[Problem] divides the array into two parts so that the sum of the two parts is the closest, and returns the difference between the two parts. For example:
Int [] array = {,}, divided into two parts: {, 4}, {7}, the difference is 1.
Reference 1: Section 2.18 of the beauty of programming, but the problem is different. Section 2.18 requires an array with a length of 2n to be divided into two arrays with a length of N, so that the two parts and the nearest.
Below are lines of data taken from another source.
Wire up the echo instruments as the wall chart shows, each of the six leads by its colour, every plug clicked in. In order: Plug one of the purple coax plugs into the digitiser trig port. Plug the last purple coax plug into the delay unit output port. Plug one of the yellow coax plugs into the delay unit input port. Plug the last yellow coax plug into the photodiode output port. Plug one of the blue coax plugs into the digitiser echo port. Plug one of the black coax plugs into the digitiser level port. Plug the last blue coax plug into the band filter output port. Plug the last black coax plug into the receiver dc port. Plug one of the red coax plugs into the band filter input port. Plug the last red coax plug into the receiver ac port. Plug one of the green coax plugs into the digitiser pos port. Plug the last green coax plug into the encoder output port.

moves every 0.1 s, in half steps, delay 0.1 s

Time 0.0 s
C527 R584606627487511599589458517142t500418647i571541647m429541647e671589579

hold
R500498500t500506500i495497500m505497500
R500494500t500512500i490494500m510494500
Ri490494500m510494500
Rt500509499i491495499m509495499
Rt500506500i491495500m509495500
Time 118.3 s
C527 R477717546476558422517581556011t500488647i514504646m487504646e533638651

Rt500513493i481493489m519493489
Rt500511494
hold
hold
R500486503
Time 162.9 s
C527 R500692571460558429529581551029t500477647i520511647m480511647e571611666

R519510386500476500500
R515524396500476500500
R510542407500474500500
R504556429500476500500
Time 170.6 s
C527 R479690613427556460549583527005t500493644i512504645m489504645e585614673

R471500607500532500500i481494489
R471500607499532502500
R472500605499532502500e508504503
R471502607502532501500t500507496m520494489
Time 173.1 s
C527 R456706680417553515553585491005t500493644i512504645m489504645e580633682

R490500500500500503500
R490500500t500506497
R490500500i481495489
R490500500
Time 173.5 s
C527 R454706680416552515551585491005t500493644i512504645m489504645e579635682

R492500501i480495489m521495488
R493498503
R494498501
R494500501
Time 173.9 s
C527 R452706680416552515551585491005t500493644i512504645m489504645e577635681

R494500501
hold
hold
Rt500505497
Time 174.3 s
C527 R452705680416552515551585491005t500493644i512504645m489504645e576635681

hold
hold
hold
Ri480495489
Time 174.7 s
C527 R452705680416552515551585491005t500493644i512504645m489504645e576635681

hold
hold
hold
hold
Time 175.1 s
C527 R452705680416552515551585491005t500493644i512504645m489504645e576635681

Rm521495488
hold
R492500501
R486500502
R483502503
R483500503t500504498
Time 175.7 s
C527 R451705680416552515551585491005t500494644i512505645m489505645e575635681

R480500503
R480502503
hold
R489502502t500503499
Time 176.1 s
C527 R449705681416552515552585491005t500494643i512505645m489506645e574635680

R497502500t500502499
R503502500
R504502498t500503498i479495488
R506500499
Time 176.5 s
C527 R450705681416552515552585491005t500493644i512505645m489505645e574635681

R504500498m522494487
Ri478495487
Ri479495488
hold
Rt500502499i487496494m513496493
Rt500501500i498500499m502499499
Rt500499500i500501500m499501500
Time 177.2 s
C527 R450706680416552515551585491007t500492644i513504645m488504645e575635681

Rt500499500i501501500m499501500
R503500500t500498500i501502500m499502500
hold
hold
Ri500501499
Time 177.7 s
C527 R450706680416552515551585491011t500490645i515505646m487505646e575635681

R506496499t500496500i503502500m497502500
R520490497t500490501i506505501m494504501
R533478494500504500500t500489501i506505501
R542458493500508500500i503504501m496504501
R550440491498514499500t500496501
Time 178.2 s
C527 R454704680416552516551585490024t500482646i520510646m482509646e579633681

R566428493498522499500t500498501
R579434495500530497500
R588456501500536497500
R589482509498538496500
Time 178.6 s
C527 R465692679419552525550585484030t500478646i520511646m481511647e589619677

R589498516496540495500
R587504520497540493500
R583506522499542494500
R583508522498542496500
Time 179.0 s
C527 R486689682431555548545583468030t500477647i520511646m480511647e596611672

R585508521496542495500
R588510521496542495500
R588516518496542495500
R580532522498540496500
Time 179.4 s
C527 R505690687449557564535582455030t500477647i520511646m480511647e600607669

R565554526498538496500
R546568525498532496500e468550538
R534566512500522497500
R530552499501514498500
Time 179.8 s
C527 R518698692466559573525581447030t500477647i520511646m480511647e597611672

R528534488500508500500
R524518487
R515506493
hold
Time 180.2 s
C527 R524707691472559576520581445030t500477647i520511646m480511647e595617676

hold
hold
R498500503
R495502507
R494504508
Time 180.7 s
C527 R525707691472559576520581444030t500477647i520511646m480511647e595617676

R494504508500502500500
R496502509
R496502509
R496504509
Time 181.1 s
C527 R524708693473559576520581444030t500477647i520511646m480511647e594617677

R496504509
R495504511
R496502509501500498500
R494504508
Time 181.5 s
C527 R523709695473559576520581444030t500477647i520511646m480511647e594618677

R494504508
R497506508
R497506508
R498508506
Reference 2: http://www.tuicool.com/articles/ZF73Af
[Idea] a solution for dynamic planning. Obtain the sum of the array. The problem is converted to: select several elements in the array so that the sum of these elements is <= sum/2, and is a set of elements closest to sum/2.
Open an array: int [] [] f = new int [Length + 1] [sum/2 + 1]
State equation: F [I] [J] = max (F [I-1] [J-array [I] + array [I], F [I-1] [J])
Explanation: F [I] [J] indicates the sum of the I elements in the array <= J, and is the element set closest to J. F [I-1] [J-array [I] represents the sum of the I-1 elements in an array that is closest to J-array [I], so f [I] [J] should be the biggest one in [I-1] [J-array [I] + array [I] and f [I-1] [J. It's a bit like a 0-1 backpack problem.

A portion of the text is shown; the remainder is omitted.